Thomas Hickey’s 19th century painting on smallpox vaccination

Note4Students

From UPSC perspective, the following things are important :

Prelims level: Smallpox vaccination in colonial India

Mains level: Not Much

A 19th-century portrait of three women from Mysore has been going viral as “one of the most important scientific pictures in the history of medicine in India”.

What did the portrait depict?

  • Believed to be painted in 1805 by Irish-born artist Thomas Hickey, the oil on canvas was initially thought to be portraits of “dancing girls or courtesans”.
  • The painting depicted one of the first vaccine drives in India, with bejewelled women from the Wadiyar dynasty posing for Hickey.
  • The canvas was commissioned to promote participation in the smallpox vaccination programme and the women posing with the scars.

What is smallpox?

  • Smallpox is an acute contagious disease caused by the variola virus, a member of the orthopoxvirus family.
  • It was one of the most devastating diseases known to humanity and caused millions of deaths before it was eradicated.
  • It is believed to have existed for at least 3000 years.

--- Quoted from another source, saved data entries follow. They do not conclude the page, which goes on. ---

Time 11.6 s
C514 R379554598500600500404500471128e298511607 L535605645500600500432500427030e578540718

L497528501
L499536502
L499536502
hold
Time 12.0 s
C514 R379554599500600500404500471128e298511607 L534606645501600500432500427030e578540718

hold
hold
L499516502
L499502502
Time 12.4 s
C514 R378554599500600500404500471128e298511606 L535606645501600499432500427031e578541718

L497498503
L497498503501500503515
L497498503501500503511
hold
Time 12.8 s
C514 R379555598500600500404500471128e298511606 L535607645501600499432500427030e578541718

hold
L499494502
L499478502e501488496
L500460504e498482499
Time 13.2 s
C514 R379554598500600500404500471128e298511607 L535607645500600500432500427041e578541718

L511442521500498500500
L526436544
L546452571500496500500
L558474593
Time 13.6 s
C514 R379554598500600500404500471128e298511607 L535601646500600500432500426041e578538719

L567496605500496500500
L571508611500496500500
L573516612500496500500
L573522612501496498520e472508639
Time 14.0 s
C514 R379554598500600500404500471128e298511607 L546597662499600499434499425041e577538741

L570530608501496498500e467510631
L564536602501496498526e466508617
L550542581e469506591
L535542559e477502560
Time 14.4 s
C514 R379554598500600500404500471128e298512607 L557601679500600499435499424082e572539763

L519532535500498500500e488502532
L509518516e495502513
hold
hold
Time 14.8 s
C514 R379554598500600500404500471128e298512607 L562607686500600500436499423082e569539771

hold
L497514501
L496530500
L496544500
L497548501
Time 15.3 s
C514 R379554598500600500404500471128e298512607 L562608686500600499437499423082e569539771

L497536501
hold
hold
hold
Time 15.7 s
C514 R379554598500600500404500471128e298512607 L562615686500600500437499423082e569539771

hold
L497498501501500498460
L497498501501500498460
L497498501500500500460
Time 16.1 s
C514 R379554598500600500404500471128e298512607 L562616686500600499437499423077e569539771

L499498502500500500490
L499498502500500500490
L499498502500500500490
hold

How and when did the smallpox vaccine reach India?

  • The smallpox vaccine, discovered by Edward Jenner in 1796, was the first successful vaccine to be developed.
  • On June 14, 1802, Anna Dusthall, an Anglo-Indian toddler, was the first person in India to be successfully vaccinated against the virus that relied on the cowpox virus, “a mild cousin of smallpox” to trigger immunity.
  • The “vaccine vesicle” that came on the arm of the receiver was a source of lymphatic fluid or pus that would act as a vaccine, leading to an arm-to-arm immunisation chain.
  • The vaccine subsequently travelled to different parts of India, including Hyderabad, Cochin, Madras and Mysore.

How was the drive carried out?

  • While the lymph was at times reportedly dried and sealed between glass plates to be transported, it often did not survive long journeys, due to which the British had to primarily rely on a human chain.
  • There was also opposition from the domestic population on the introduction of the cowpox virus and also because some believed the goddess of smallpox would be angered by the vaccination.
  • With Tipu Sultan defeated in Mysore, and the reinstatement of the Wadiyars, the East India Company was trying to strengthen its position in South India.
  • It protected the ex-pat population from an epidemic, making vaccination essential.
  • Queen Lakshmi Ammanni, who had lost her husband to smallpox, supported their cause and wanted to vaccine her population against the deadly virus.
  • The painting was supposed to encourage participation in the vaccination drive.